I minori trasformati in soldati sono sottoposti a violenze di ogni tipo: uccisioni, torture, mutiliazioni, violenze sessuali ed uso di droghe, somministrate per eliminare dolore e paura, gravidanze indesiderate e Aids. Del resto, i bambini, spiegava in passato Olara Otunnu, Rappresentante speciale del segretario generale Onu per i bambini nei conflitti armati «non sono ancora pienamente coscienti delle loro azioni:possono essere facilmente indottrinati e trasformati in spietate macchine belliche». I fanciulli, inoltre, non disertano, non chiedono stipendi e per loro l'esercito rappresenta l'unico modo per potersi nutrire. Le attività belliche, inoltre, privilegiano la distruzione di ospedali e scuole, calpestando le convenzioni internazionali, nell'adozione delle quali l'Italia ha svolto un ruolo significativo, in tal modo migliaia di persone si vedono negati diritti fondamentali. Nel solo 2019 l'Onu ha accertato, infatti, almeno mille attacchi contro scuole ed ospedali, con il raddoppio, rispetto al passato, di quelli colpiti dagli eserciti, soprattutto in Somalia.

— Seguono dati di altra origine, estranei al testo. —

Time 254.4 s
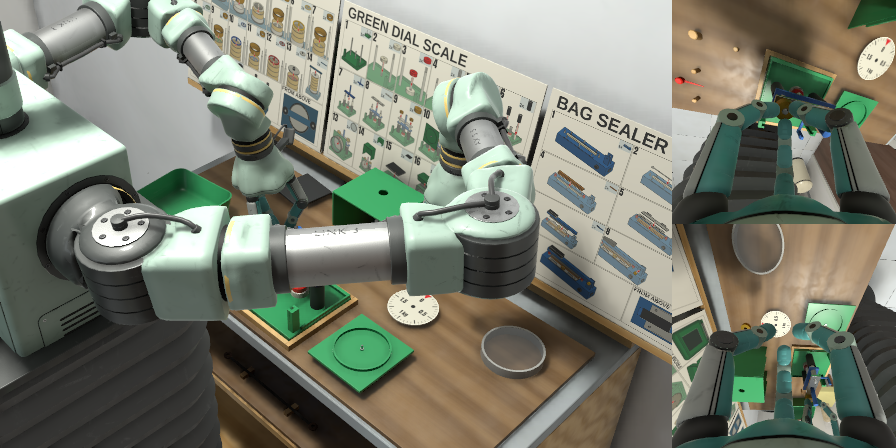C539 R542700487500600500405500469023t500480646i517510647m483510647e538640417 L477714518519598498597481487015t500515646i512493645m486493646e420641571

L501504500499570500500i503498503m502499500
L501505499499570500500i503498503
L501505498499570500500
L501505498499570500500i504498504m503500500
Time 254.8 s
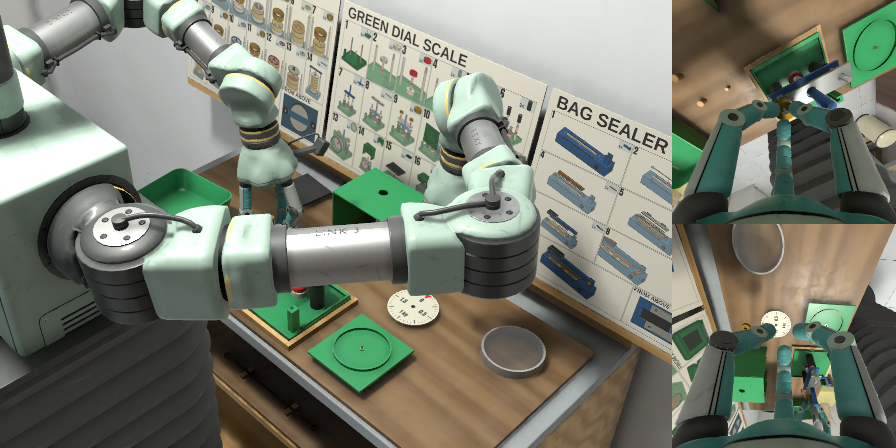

Nel 2019, grazie all'Unicef, oltre 13.000 minori sono stati separati da eserciti e guerriglie, ma la mancanza di fondi mette a rischio una smobilitazione duratura e il loro reinserimento nella società, in Paesi poverissimi
È fondamentale punire questi crimini per rompere il muro dell'impunità. La Corte penale internazionale (Cpi) considera l'arruolamento di bambini al di sotto dei 15 anni come un crimine di guerra. lcuni signori della guerra del Congo sono stati condannati, come, Dominic Ongwen, uno dei capi del Lord's Resistance Army del fanatico Joseph Kony, che ha terrorizzato in Nord Uganda. Anche l'ex presidente del Sudan Omar el- Bashir è incriminato dalla Cpi per i reati commessi in Darfur.
È evidente che la pace resta il mezzo più potente, per eliminare tante sofferenze, ma è necessario che i Paesi occidentali aiutino questi Paesi ad uscire dai conflitti e dal sottosviluppo con politiche mirate, con un nuovo paradigma.